La téléconsultation

14 novembre 2018

Jusqu’en 2018, la télémédecine a été conçue et déployée dans un cadre expérimental avec des financements portés par les fonds d’interventions régionaux qui ont permis de préparer un financement de droit commun. Or le déploiement de la télémédecine est un enjeu clé pour l’amélioration de l’organisation du système de santé et l’accès aux soins pour tous les assurés sur tout le territoire.

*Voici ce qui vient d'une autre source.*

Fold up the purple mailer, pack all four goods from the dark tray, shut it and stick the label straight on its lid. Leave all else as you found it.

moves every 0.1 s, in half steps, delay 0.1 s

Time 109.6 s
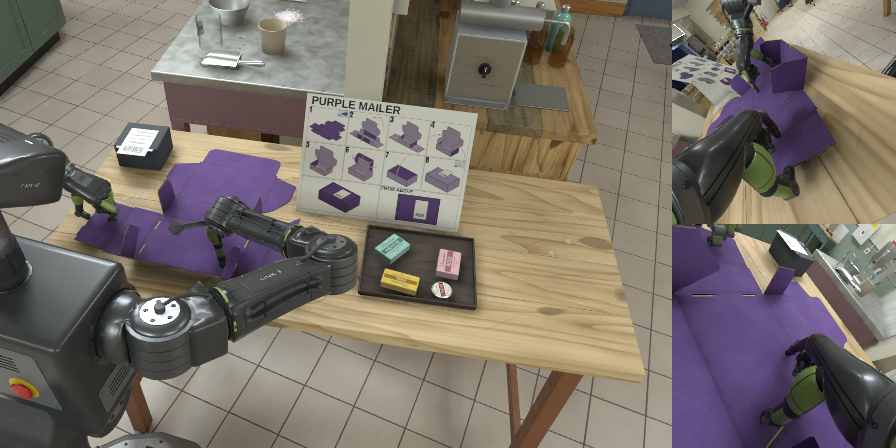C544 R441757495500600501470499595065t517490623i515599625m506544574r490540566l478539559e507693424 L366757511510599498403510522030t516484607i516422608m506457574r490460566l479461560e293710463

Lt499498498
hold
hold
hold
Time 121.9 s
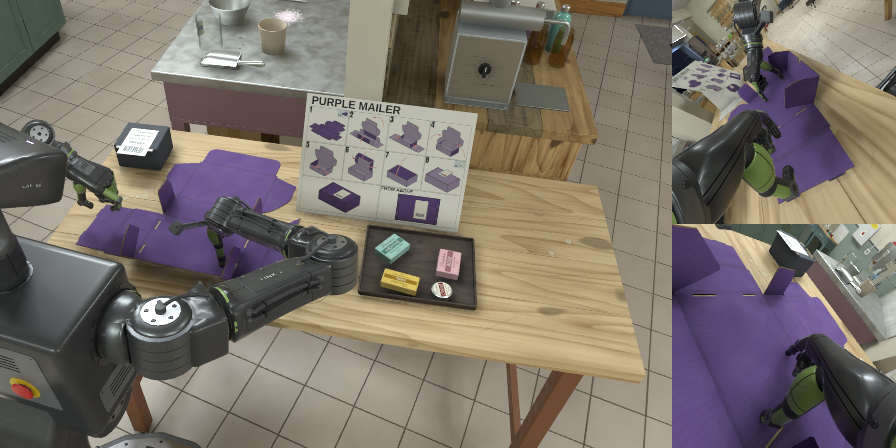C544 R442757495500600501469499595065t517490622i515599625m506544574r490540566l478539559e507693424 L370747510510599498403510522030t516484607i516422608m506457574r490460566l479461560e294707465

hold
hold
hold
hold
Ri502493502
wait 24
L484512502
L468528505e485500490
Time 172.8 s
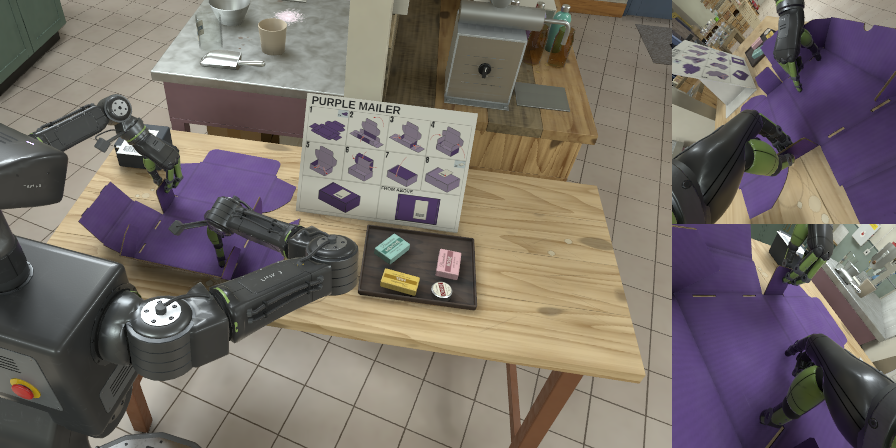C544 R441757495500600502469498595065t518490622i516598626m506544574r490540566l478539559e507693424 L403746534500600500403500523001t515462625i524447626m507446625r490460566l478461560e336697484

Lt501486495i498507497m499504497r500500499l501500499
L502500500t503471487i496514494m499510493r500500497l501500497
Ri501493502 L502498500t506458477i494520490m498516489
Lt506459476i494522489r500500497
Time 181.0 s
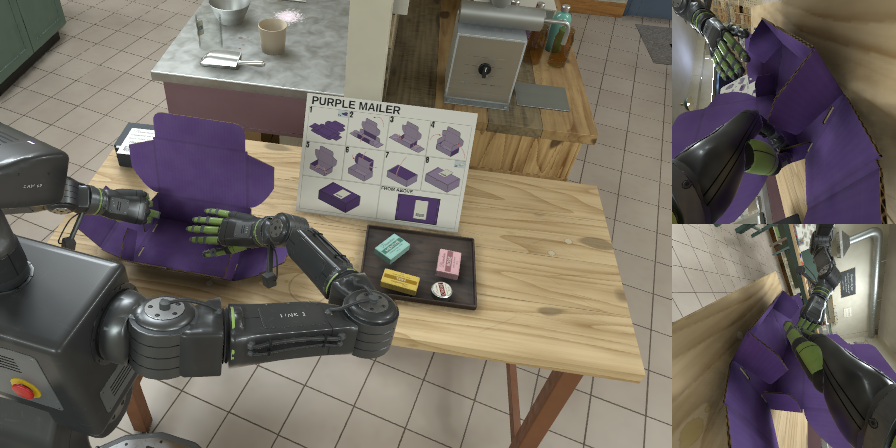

La convention médicale signée en août 2016 a constitué la première étape qui a permis les premiers remboursements d’actes de télémédecine par l’Assurance Maladie, en créant 2 actes de suivi des patients en établissement d'hébergement pour personnes âgées dépendantes (Ehpad), l’un de téléexpertise (TDT) et l’autre de téléconsultation (TTE).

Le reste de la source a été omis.